Music was playing. At least, that was what he thought it was, some techno music that the kids were listening to these days. Across the office, the tables had been pushed together. Every lamp was either standing beside a table or up on top, adding another source of illumination. Two young men were talking gigabytes and megabytes and programs and algorithms. It was a language that Dalton did not speak. He slid in, closed the door hard behind him and the two workers stopped typing and jerked upright.
Dalton aimed his gun and walked over. “Who are you?”
The smaller of the two men, who looked as though he hadn’t entered puberty yet, stared at the weapon. “Oh, no, no no no,” said the guy. He sat his energy drink down on the table and shook his hands in the air. “We’re Nick’s friends, from the computer club.”
The other guy pushed off on the floor and rode his chair like a skateboard to the end of the table.
“Stop!” Dalton wagged the pistol. “You, move over here next to this guy.”
The guy with the wheels on his chair jumped to his feet. “Mr. Dalton, we’re working for you, sir!”
“Where’s Nick?”
“He went to the airport. He took a flight to Fort Worth. We found something in the records that might blow this whole thing out of the water.”
Dalton took a deep breath and walked to his desk as he pulled off his shoulder holster and shoved the weapon into it. “So, what is going on?”
Out on the street, they heard someone shouting. Moments later a car alarm started going through its cycle of horns and siren noises. Two other car alarms began wailing. Dalton stepped to the window and looked down in the street below.
“Ted,” he said, and waved to the computer guys. “Come with me.”
The three of them ran down the stairs and helped Ted walk up to the office. Once inside the office, Ted shouted, “Let go of
me. I don’t need little kids watching out for me.” He walked over to Dalton. “Jax gave me a call and told me what was going on. You two are back together?” He nodded with long, slow movements of his head and smiled from ear to ear. “Will wonders never cease.”
“What are you doing out of bed? They just took two bullets out of you.”
“Shit. He shot me with a .32. What little boy carries a .32?” Ted groaned and leaned forward as his elbow pushed in against his side.
“I’m taking you back to the hospital.”
“Like hell you are.”
“You need to get better.”
“I’m good.
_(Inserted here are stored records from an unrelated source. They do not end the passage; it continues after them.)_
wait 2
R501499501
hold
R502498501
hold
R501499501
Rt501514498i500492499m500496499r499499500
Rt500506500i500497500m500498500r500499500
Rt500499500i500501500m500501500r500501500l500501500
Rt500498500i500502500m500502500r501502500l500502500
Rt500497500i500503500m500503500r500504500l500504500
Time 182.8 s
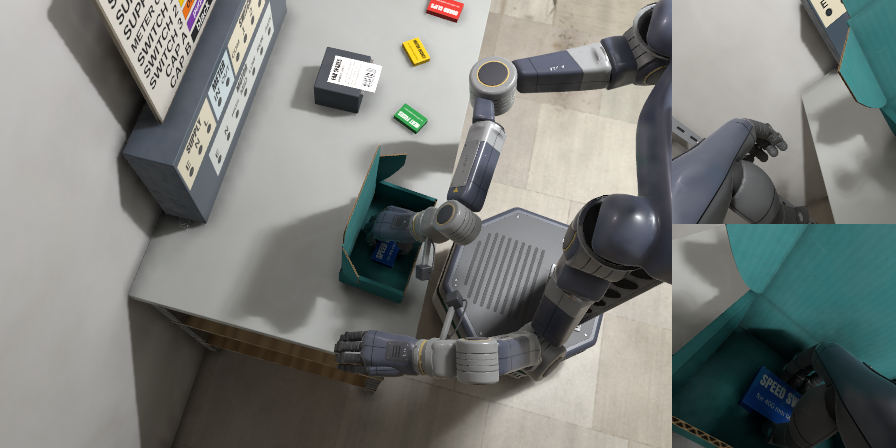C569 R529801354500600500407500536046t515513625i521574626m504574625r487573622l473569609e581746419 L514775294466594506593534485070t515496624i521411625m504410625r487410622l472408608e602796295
Where’s that crazy Nick and your Indian guru, Singh?”
“Nick’s in Texas, on the trail of something he thinks is gunna blow this case open.”
“And Singh?”
“I don’t know. He just wanders off.”
Ted walked up close to Dalton and whispered, “Brother, if you got a plan to close this game out, then we need to do it. It’s time to take our ball and go home, because these guys we’re playing with are killers.”
“I have a plan. But I need your help. Can you walk? Can you shoot?”
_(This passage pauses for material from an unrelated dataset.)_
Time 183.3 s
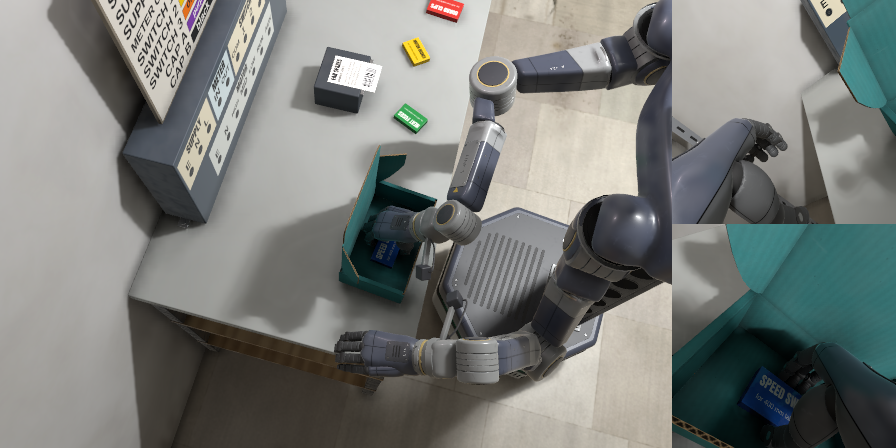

Ted stood up straight and smiled. “Just like high school, and old Ted’s gunna keep them hoodlums off your ass. I got ya, brother.”
The city had woken up by the time they got out of the building and down into the parking lot.
“I brought the Malibu. I thought it’d be faster than this Japanese rice burner you drive,” said Ted.
Dalton opened his door and climbed into the car. He reached over and opened Ted’s door. “It’s not about how fast the car will go. Driving this car is about blending in. If someone sees a late-model foreign coupe, that means five out of ten cars on the freeway could be that car.”
Ted held his side, groaned, and climbed in. “I got it. The Malibu would stick out like a sore thumb. Wherever we’re going, I ain’t going to be naked. What’d you bring for me?”
Dalton pulled out of the parking lot and pointed to the back-seat by flipping a thumb over his shoulder. “Look under that blanket there.”